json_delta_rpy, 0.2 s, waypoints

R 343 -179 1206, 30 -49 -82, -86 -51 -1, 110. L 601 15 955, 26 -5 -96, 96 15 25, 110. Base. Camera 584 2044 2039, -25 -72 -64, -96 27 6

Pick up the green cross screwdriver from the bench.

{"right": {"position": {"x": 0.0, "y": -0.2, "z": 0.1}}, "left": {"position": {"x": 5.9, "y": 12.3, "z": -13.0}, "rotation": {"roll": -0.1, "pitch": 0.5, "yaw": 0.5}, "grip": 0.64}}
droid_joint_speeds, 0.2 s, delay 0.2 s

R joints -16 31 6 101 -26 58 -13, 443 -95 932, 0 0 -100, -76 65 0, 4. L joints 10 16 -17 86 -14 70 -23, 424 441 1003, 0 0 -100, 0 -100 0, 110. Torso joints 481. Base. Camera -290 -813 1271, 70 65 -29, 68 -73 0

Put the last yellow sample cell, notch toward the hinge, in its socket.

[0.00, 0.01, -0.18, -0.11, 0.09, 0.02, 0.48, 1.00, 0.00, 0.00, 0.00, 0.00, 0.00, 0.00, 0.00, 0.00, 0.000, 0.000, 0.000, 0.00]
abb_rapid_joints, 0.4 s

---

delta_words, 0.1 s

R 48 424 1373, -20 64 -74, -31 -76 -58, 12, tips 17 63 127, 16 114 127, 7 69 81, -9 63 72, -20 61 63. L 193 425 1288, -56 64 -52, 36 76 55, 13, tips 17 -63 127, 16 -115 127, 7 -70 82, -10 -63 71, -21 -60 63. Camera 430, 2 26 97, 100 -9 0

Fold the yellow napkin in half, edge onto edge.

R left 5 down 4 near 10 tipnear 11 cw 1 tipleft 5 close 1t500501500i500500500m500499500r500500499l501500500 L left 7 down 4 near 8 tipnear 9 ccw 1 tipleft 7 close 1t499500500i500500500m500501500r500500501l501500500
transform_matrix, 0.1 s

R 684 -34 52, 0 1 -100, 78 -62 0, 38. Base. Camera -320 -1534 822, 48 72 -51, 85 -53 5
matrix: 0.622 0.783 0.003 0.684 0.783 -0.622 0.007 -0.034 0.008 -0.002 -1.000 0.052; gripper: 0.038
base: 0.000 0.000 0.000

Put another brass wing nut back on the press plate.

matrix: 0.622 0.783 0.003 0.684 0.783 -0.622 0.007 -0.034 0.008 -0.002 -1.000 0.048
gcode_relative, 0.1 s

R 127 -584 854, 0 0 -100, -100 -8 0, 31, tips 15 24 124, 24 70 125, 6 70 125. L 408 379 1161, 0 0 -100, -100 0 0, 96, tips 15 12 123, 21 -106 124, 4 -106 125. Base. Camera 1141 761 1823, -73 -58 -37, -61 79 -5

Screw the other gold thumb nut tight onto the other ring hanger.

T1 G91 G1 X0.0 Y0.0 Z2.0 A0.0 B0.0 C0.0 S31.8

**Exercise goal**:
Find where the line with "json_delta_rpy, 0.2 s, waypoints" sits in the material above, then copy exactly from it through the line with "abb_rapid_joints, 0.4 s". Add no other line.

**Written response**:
json_delta_rpy, 0.2 s, waypoints

R 343 -179 1206, 30 -49 -82, -86 -51 -1, 110. L 601 15 955, 26 -5 -96, 96 15 25, 110. Base. Camera 584 2044 2039, -25 -72 -64, -96 27 6

Pick up the green cross screwdriver from the bench.

{"right": {"position": {"x": 0.0, "y": -0.2, "z": 0.1}}, "left": {"position": {"x": 5.9, "y": 12.3, "z": -13.0}, "rotation": {"roll": -0.1, "pitch": 0.5, "yaw": 0.5}, "grip": 0.64}}
droid_joint_speeds, 0.2 s, delay 0.2 s

R joints -16 31 6 101 -26 58 -13, 443 -95 932, 0 0 -100, -76 65 0, 4. L joints 10 16 -17 86 -14 70 -23, 424 441 1003, 0 0 -100, 0 -100 0, 110. Torso joints 481. Base. Camera -290 -813 1271, 70 65 -29, 68 -73 0

Put the last yellow sample cell, notch toward the hinge, in its socket.

[0.00, 0.01, -0.18, -0.11, 0.09, 0.02, 0.48, 1.00, 0.00, 0.00, 0.00, 0.00, 0.00, 0.00, 0.00, 0.00, 0.000, 0.000, 0.000, 0.00]
abb_rapid_joints, 0.4 s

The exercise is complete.